The solution consists of one central account and one to many spoke accounts.

  1. Spoke accounts have an Amazon EventBridge Scheduler which periodically triggers an AWS Step Functions state machine, SpokeAccountStateMachine.
  2. This state machine queries all resources across all regions within the account using AWS Resource Explorer.
  3. The state machine processes and transforms the results and writes them to an S3 bucket in the central account.
  4. Within the central account there is a Glue Crawler that will periodically crawl the S3 bucket where the results land and generate a table in the Glue data catalog.
  5. There is another Amazon EventBridge Scheduler in the central account which periodically triggers the GenerateCsvReportFunction AWS Lambda function.
  6. Using Athena, this function executes the following statement.
CREATE TABLE "<DATABASE>"."tag_inventory_csv" WITH (
    format = 'TEXTFILE',
    field_delimiter = ',',
    external_location = 's3://<REPORT_BUCKET>/<LATEST_DATE>',
    bucketed_by = ARRAY [ 'd' ],
    bucket_count = 1
) AS 
(
    SELECT 
        d,
        tagname,
        tagvalue,
        r.owningAccountId,
        r.region,
        r.service,
        r.resourceType,
        r.arn
    FROM 
        "<DATABASE>"."<TAG_INVENTORY_TABLE>",
        unnest("resources") as t ("r")
    where 
        d = (select max(d) from "<DATABASE>"."<TAG_INVENTORY_TABLE>")
);
  1. Athena creates the table in the Glue data catalog which generates a file in the reporting bucket in S3
  2. Once complete the GenerateCsvReportFunction will rename the report file and delete the table from the Glue data catalog.

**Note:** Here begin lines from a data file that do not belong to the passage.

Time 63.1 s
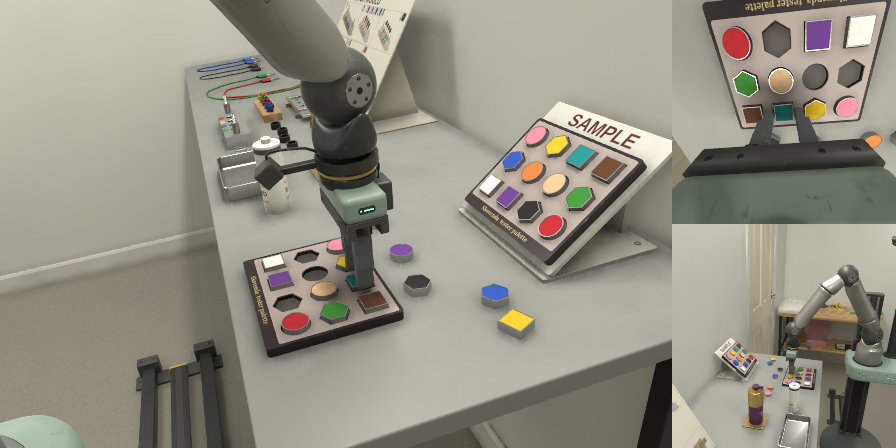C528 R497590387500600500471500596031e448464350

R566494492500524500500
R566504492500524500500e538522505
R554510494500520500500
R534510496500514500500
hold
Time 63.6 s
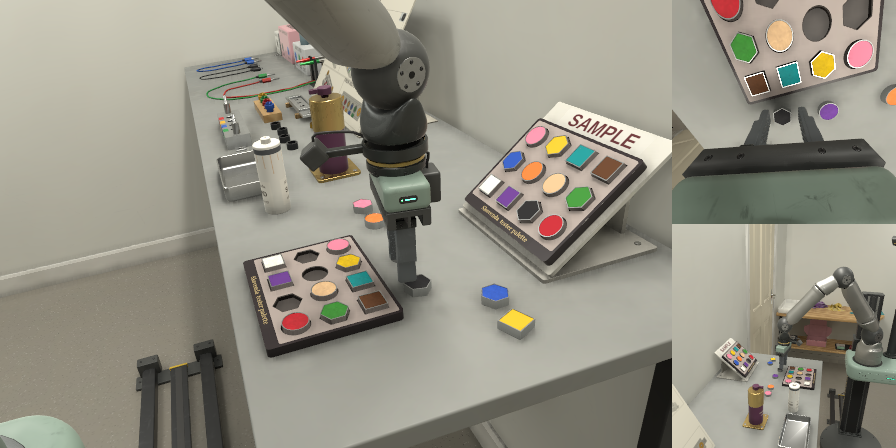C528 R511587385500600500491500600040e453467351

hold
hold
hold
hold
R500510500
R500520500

Spoke Account State Machine

Below is the state machine diagram that is run in each spoke account to gather and process tag inventory

Deployment

Prerequisites

Deployment

The easiest way to deploy the solution is using the supplied command line interface (cli)

Note

The Resource Explorer API is not available in all AWS regions. Check for availability via the AWS console before deploying.

Deploy central stack

  1. Open a terminal on your local machine,
  2. Ensure there are AWS credentials available on your terminal for the account that you want to deploy the central stack to.
  3. Checkout the project from GitHub by running git clone https://github.com/aws-samples/aws-organizations-tag-inventory.git
  4. cd into the project directory cd aws-organizations-tag-inventory
  5. Install dependencies npm install
  6. Run the cli tool npm run cli select "Central" and follow the prompts Select central
  7. Select the region you want to deploy the resources to Select central
  8. Select the frequency you want to generate the report Select schedule
  9. Choose whether you want to deploy the QuickSight dashboard to visualize your tag data central021.png
    1. If you choose to deploy the QuickSight dashboard you'll be asked to select the users and groups that can access the dashboard central022.png

Note

You MUST have the Enterprise Edition of Quicksight to use this feature

  1. Select whether you want to "Deploy" or "Destroy" this stack spoke06.png
  2. Confirm your choices central03.png
  3. Copy the output values for "CentralStackNotificationTopicArnOutput", "CentralStackPutTagInventoryRoleOutput", and "OrganizationsTagInventoryBucketNameOutput", you'll need these values later central04.png

Once the central stack is deployed you can subscribe to notifications delivered through the deployed SNS topic.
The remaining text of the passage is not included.